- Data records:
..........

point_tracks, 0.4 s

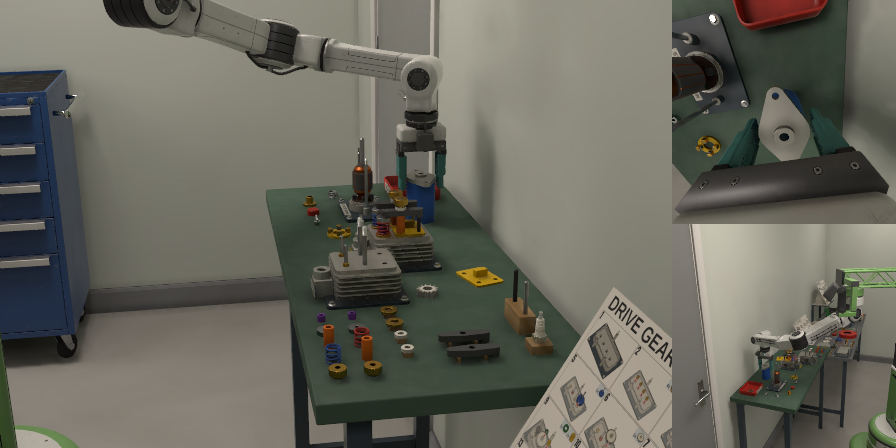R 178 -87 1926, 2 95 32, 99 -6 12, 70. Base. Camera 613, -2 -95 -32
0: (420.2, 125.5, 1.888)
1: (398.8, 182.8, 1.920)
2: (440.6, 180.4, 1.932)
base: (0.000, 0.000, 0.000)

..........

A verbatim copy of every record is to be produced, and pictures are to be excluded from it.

point_tracks, 0.4 s

R 178 -87 1926, 2 95 32, 99 -6 12, 70. Base. Camera 613, -2 -95 -32
0: (420.2, 125.5, 1.888)
1: (398.8, 182.8, 1.920)
2: (440.6, 180.4, 1.932)
base: (0.000, 0.000, 0.000)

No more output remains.